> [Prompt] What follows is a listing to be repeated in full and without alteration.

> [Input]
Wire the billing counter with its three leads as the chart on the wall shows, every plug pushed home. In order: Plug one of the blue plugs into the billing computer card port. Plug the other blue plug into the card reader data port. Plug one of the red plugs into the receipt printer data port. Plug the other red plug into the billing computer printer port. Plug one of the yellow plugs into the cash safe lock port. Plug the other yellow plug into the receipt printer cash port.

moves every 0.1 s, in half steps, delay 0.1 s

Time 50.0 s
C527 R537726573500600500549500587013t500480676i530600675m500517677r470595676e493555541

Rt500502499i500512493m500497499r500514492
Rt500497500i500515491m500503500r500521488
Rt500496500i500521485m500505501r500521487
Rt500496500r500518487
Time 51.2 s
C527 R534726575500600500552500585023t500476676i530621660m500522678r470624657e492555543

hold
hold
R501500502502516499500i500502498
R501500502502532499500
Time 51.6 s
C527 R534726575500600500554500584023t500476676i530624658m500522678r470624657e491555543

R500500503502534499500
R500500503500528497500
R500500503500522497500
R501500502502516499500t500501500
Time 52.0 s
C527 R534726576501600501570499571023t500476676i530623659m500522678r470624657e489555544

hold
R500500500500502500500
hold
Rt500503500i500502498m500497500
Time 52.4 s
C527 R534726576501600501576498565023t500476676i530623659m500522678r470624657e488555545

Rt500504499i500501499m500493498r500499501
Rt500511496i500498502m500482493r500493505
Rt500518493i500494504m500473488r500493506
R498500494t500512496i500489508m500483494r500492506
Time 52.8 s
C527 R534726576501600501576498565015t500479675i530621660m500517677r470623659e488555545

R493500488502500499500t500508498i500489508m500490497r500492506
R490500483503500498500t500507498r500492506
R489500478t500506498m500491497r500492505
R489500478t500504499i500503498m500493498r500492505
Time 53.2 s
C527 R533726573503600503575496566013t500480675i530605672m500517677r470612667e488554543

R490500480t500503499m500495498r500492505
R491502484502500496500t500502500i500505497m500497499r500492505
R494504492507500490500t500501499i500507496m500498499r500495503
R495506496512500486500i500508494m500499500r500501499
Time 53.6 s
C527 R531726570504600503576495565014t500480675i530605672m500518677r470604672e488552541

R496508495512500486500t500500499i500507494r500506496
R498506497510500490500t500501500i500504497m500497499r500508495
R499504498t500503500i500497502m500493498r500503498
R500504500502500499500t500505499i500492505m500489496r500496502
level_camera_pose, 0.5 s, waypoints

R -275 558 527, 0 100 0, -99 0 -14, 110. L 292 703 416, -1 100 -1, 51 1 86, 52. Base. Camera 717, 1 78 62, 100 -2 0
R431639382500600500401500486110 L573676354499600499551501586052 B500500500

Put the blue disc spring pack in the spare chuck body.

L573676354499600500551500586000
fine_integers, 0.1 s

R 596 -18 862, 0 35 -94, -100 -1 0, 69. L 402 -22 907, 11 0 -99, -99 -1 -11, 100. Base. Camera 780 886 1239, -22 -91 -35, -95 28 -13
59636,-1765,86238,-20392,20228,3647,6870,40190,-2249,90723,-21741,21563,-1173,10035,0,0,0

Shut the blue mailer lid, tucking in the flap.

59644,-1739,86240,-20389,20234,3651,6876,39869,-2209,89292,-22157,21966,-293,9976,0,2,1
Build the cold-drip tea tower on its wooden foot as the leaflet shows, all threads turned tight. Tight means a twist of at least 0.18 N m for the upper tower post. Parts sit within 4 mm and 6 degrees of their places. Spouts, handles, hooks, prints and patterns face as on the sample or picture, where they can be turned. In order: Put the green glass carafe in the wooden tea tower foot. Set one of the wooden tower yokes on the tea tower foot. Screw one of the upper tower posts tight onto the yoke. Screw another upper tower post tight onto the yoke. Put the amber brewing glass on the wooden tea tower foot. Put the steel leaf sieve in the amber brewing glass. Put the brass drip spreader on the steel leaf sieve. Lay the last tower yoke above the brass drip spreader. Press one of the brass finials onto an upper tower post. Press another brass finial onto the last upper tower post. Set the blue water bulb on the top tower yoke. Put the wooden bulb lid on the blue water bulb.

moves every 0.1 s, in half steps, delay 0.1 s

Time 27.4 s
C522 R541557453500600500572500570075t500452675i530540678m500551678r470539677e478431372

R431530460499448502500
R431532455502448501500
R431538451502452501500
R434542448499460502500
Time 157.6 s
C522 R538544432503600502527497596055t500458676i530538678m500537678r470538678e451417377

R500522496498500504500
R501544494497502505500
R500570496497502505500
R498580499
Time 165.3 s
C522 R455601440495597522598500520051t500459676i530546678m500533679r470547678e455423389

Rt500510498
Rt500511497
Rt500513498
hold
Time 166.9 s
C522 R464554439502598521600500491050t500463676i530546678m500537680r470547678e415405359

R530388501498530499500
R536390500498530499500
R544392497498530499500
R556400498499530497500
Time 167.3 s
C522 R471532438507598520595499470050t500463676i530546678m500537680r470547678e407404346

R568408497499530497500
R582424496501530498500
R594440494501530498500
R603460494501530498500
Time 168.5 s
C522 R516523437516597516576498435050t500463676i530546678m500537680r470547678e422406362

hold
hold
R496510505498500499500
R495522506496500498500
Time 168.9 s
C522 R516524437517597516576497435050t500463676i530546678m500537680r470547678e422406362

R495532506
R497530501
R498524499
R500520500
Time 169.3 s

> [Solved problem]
Wire the billing counter with its three leads as the chart on the wall shows, every plug pushed home. In order: Plug one of the blue plugs into the billing computer card port. Plug the other blue plug into the card reader data port. Plug one of the red plugs into the receipt printer data port. Plug the other red plug into the billing computer printer port. Plug one of the yellow plugs into the cash safe lock port. Plug the other yellow plug into the receipt printer cash port.

moves every 0.1 s, in half steps, delay 0.1 s

Time 50.0 s
C527 R537726573500600500549500587013t500480676i530600675m500517677r470595676e493555541

Rt500502499i500512493m500497499r500514492
Rt500497500i500515491m500503500r500521488
Rt500496500i500521485m500505501r500521487
Rt500496500r500518487
Time 51.2 s
C527 R534726575500600500552500585023t500476676i530621660m500522678r470624657e492555543

hold
hold
R501500502502516499500i500502498
R501500502502532499500
Time 51.6 s
C527 R534726575500600500554500584023t500476676i530624658m500522678r470624657e491555543

R500500503502534499500
R500500503500528497500
R500500503500522497500
R501500502502516499500t500501500
Time 52.0 s
C527 R534726576501600501570499571023t500476676i530623659m500522678r470624657e489555544

hold
R500500500500502500500
hold
Rt500503500i500502498m500497500
Time 52.4 s
C527 R534726576501600501576498565023t500476676i530623659m500522678r470624657e488555545

Rt500504499i500501499m500493498r500499501
Rt500511496i500498502m500482493r500493505
Rt500518493i500494504m500473488r500493506
R498500494t500512496i500489508m500483494r500492506
Time 52.8 s
C527 R534726576501600501576498565015t500479675i530621660m500517677r470623659e488555545

R493500488502500499500t500508498i500489508m500490497r500492506
R490500483503500498500t500507498r500492506
R489500478t500506498m500491497r500492505
R489500478t500504499i500503498m500493498r500492505
Time 53.2 s
C527 R533726573503600503575496566013t500480675i530605672m500517677r470612667e488554543

R490500480t500503499m500495498r500492505
R491502484502500496500t500502500i500505497m500497499r500492505
R494504492507500490500t500501499i500507496m500498499r500495503
R495506496512500486500i500508494m500499500r500501499
Time 53.6 s
C527 R531726570504600503576495565014t500480675i530605672m500518677r470604672e488552541

R496508495512500486500t500500499i500507494r500506496
R498506497510500490500t500501500i500504497m500497499r500508495
R499504498t500503500i500497502m500493498r500503498
R500504500502500499500t500505499i500492505m500489496r500496502
level_camera_pose, 0.5 s, waypoints

R -275 558 527, 0 100 0, -99 0 -14, 110. L 292 703 416, -1 100 -1, 51 1 86, 52. Base. Camera 717, 1 78 62, 100 -2 0
R431639382500600500401500486110 L573676354499600499551501586052 B500500500

Put the blue disc spring pack in the spare chuck body.

L573676354499600500551500586000
fine_integers, 0.1 s

R 596 -18 862, 0 35 -94, -100 -1 0, 69. L 402 -22 907, 11 0 -99, -99 -1 -11, 100. Base. Camera 780 886 1239, -22 -91 -35, -95 28 -13
59636,-1765,86238,-20392,20228,3647,6870,40190,-2249,90723,-21741,21563,-1173,10035,0,0,0

Shut the blue mailer lid, tucking in the flap.

59644,-1739,86240,-20389,20234,3651,6876,39869,-2209,89292,-22157,21966,-293,9976,0,2,1
Build the cold-drip tea tower on its wooden foot as the leaflet shows, all threads turned tight. Tight means a twist of at least 0.18 N m for the upper tower post. Parts sit within 4 mm and 6 degrees of their places. Spouts, handles, hooks, prints and patterns face as on the sample or picture, where they can be turned. In order: Put the green glass carafe in the wooden tea tower foot. Set one of the wooden tower yokes on the tea tower foot. Screw one of the upper tower posts tight onto the yoke. Screw another upper tower post tight onto the yoke. Put the amber brewing glass on the wooden tea tower foot. Put the steel leaf sieve in the amber brewing glass. Put the brass drip spreader on the steel leaf sieve. Lay the last tower yoke above the brass drip spreader. Press one of the brass finials onto an upper tower post. Press another brass finial onto the last upper tower post. Set the blue water bulb on the top tower yoke. Put the wooden bulb lid on the blue water bulb.

moves every 0.1 s, in half steps, delay 0.1 s

Time 27.4 s
C522 R541557453500600500572500570075t500452675i530540678m500551678r470539677e478431372

R431530460499448502500
R431532455502448501500
R431538451502452501500
R434542448499460502500
Time 157.6 s
C522 R538544432503600502527497596055t500458676i530538678m500537678r470538678e451417377

R500522496498500504500
R501544494497502505500
R500570496497502505500
R498580499
Time 165.3 s
C522 R455601440495597522598500520051t500459676i530546678m500533679r470547678e455423389

Rt500510498
Rt500511497
Rt500513498
hold
Time 166.9 s
C522 R464554439502598521600500491050t500463676i530546678m500537680r470547678e415405359

R530388501498530499500
R536390500498530499500
R544392497498530499500
R556400498499530497500
Time 167.3 s
C522 R471532438507598520595499470050t500463676i530546678m500537680r470547678e407404346

R568408497499530497500
R582424496501530498500
R594440494501530498500
R603460494501530498500
Time 168.5 s
C522 R516523437516597516576498435050t500463676i530546678m500537680r470547678e422406362

hold
hold
R496510505498500499500
R495522506496500498500
Time 168.9 s
C522 R516524437517597516576497435050t500463676i530546678m500537680r470547678e422406362

R495532506
R497530501
R498524499
R500520500
Time 169.3 s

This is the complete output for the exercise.